Nel grado 0, probabilmente basterà un riposo di circa una settimana, associato a impacchi di ghiaccio sulla zona dolente per circa 10-15 minuti, per 3 volte al giorno e fare esercizi di stretching almeno una volta al giorno.

Nel grado 1, essendo la situazione più complessa, andrà considerato il problema in maniera più completa. Infatti, va consultato immediatamente un medico Ortopedico, per la corretta diagnosi, e sopratutto, per affrontare al meglio l’iter curativo.

Mai sottovalutare i sintomi e far finta di niente . Se non verranno prese in considerazione le giuste precauzioni, si passerà facilmente al grado 2 o addirittura al grado 3, con tutti i problemi che ne conseguono.

Valgono ugualmente i consigli per il grado 0, ma devono essere associti trattamenti fisioterapici-Riabilitativi per guarire e risolvere la pubalgia con una cura efficace.

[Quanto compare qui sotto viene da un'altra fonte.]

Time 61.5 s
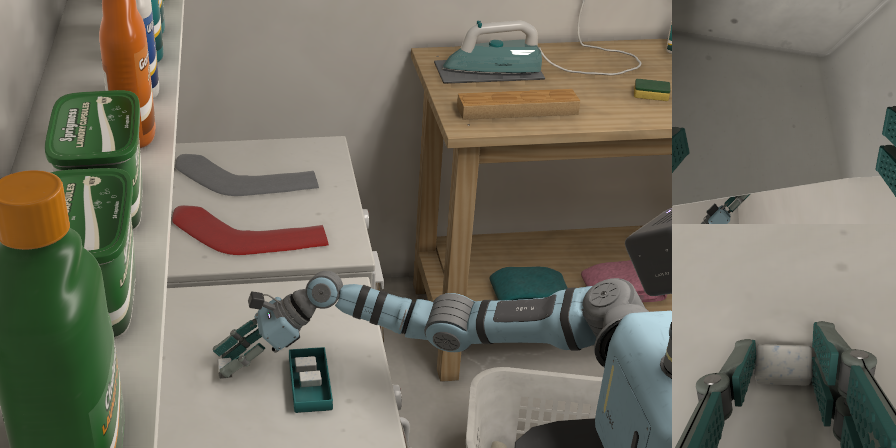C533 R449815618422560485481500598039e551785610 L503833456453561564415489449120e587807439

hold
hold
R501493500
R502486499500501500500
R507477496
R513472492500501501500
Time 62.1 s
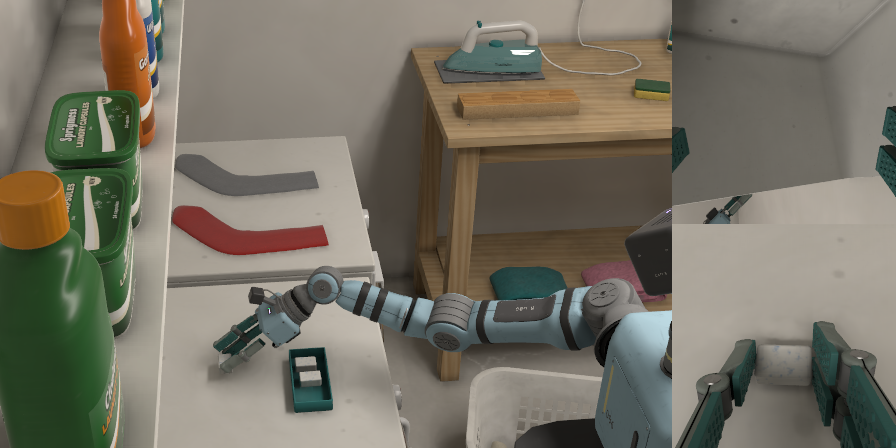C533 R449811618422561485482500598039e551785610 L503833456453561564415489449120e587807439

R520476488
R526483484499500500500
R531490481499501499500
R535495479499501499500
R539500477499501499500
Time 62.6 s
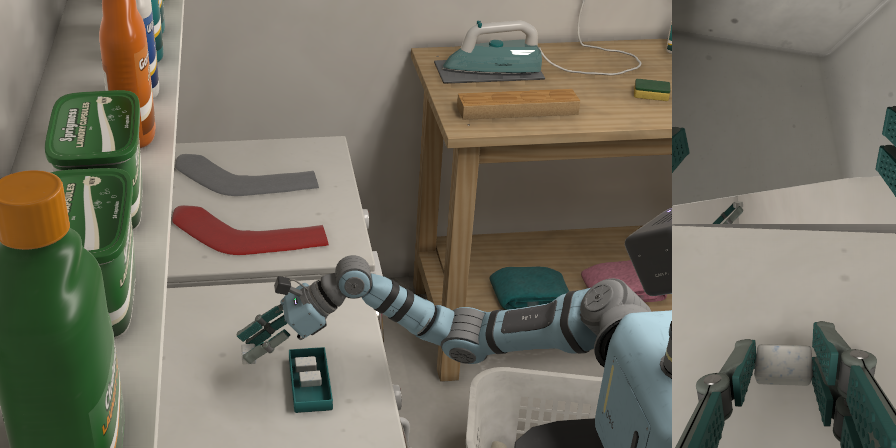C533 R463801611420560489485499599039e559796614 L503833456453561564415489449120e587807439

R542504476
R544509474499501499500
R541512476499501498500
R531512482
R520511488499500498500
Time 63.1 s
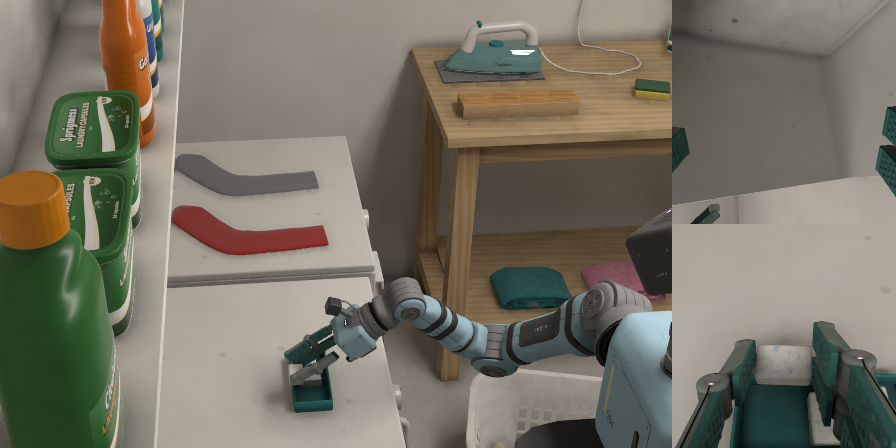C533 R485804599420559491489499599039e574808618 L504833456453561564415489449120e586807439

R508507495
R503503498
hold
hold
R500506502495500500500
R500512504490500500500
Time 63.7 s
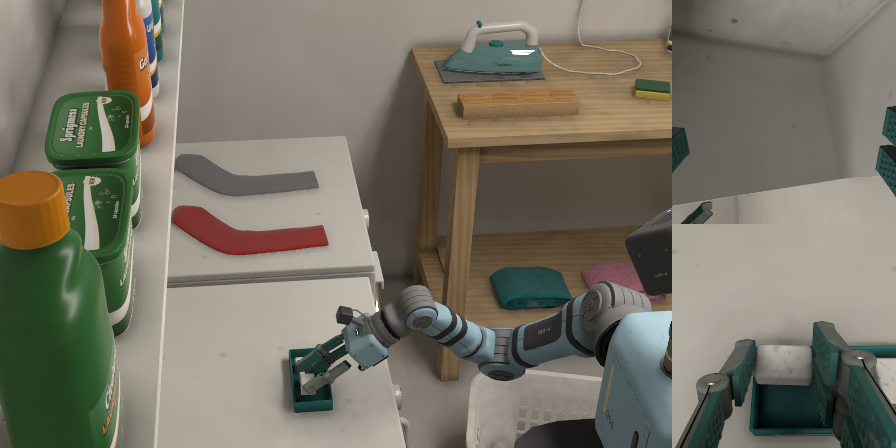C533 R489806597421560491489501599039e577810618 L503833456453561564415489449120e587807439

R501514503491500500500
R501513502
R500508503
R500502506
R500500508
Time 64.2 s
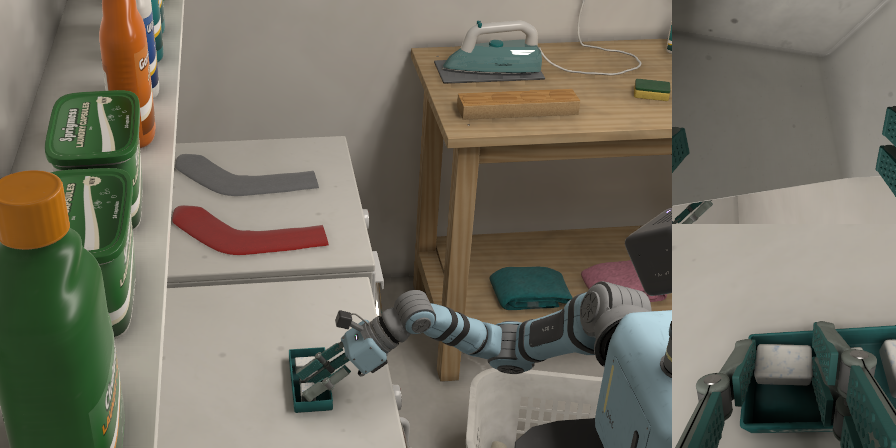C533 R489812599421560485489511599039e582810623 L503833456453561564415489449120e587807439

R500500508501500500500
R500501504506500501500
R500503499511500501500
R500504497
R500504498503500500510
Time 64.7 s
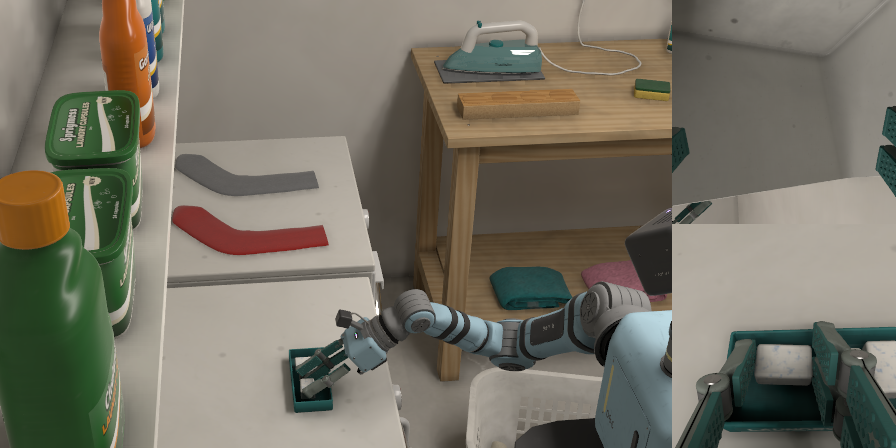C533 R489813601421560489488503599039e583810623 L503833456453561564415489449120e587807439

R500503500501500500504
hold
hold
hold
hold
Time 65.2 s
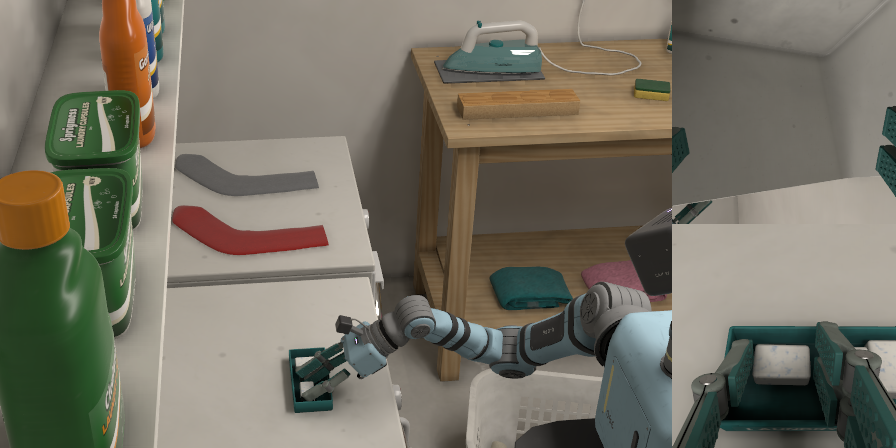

Sia il grado 2 che il grado 3, sono la normale evoluzione di una pubalgia iniziata in maniera semplice, ma degenerata fino a divenire un problema cronico.

Il medico e sopratutto il fisioterapista sono obbligati ad analizzare la problematica da varie angolazioni, e  scoprire la causa che ha generato il problema, in quanto SOLO ALLONTANADO E CORREGGENDO LA CAUSA SARÀ POSSIBILE UNA CURA COMPLETA MA SOPRATTUTTO DURATURA. 

I trattamenti più accreditati come cura della pubalgia sono:

Esercizi di allungamento muscolare (stretching) non appena il dolore si attenua

Massaggio fasciale

Onde d’Urto

Tecarterapia

Laserterapia

Mi preme dire che non esistono macchine miracolose per risolvere la pubalgia ma è fondamentale la competenza del Fisioterapista che stilerà un programma riabilitativo che preveda più l’ intervento più appropriato.